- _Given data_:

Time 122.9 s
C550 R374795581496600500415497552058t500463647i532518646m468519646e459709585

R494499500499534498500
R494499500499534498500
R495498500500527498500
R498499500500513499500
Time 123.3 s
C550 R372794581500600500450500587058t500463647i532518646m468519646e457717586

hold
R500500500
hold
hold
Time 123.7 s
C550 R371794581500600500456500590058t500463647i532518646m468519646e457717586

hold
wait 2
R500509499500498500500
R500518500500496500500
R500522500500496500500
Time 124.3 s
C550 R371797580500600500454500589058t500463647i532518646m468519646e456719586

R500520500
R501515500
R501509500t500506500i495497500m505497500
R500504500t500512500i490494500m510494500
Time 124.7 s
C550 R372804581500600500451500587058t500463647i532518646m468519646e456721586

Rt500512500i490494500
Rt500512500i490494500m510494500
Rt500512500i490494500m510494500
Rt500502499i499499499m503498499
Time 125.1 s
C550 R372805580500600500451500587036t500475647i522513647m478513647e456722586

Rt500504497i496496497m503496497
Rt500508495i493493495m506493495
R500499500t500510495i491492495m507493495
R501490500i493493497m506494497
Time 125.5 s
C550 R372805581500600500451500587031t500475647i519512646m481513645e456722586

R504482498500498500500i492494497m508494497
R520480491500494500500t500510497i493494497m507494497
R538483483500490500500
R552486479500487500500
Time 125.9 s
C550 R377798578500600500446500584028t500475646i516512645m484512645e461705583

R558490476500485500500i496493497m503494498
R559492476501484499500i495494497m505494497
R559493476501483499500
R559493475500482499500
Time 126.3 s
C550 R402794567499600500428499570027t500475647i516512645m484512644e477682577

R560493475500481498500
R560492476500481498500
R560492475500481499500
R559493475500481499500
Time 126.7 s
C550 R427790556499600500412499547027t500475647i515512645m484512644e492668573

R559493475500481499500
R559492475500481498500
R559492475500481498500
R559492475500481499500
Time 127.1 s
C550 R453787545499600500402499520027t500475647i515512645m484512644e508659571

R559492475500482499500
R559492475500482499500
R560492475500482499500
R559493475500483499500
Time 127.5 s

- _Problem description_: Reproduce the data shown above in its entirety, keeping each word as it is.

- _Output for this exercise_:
Time 122.9 s
C550 R374795581496600500415497552058t500463647i532518646m468519646e459709585

R494499500499534498500
R494499500499534498500
R495498500500527498500
R498499500500513499500
Time 123.3 s
C550 R372794581500600500450500587058t500463647i532518646m468519646e457717586

hold
R500500500
hold
hold
Time 123.7 s
C550 R371794581500600500456500590058t500463647i532518646m468519646e457717586

hold
wait 2
R500509499500498500500
R500518500500496500500
R500522500500496500500
Time 124.3 s
C550 R371797580500600500454500589058t500463647i532518646m468519646e456719586

R500520500
R501515500
R501509500t500506500i495497500m505497500
R500504500t500512500i490494500m510494500
Time 124.7 s
C550 R372804581500600500451500587058t500463647i532518646m468519646e456721586

Rt500512500i490494500
Rt500512500i490494500m510494500
Rt500512500i490494500m510494500
Rt500502499i499499499m503498499
Time 125.1 s
C550 R372805580500600500451500587036t500475647i522513647m478513647e456722586

Rt500504497i496496497m503496497
Rt500508495i493493495m506493495
R500499500t500510495i491492495m507493495
R501490500i493493497m506494497
Time 125.5 s
C550 R372805581500600500451500587031t500475647i519512646m481513645e456722586

R504482498500498500500i492494497m508494497
R520480491500494500500t500510497i493494497m507494497
R538483483500490500500
R552486479500487500500
Time 125.9 s
C550 R377798578500600500446500584028t500475646i516512645m484512645e461705583

R558490476500485500500i496493497m503494498
R559492476501484499500i495494497m505494497
R559493476501483499500
R559493475500482499500
Time 126.3 s
C550 R402794567499600500428499570027t500475647i516512645m484512644e477682577

R560493475500481498500
R560492476500481498500
R560492475500481499500
R559493475500481499500
Time 126.7 s
C550 R427790556499600500412499547027t500475647i515512645m484512644e492668573

R559493475500481499500
R559492475500481498500
R559492475500481498500
R559492475500481499500
Time 127.1 s
C550 R453787545499600500402499520027t500475647i515512645m484512644e508659571

R559492475500482499500
R559492475500482499500
R560492475500482499500
R559493475500483499500
Time 127.5 s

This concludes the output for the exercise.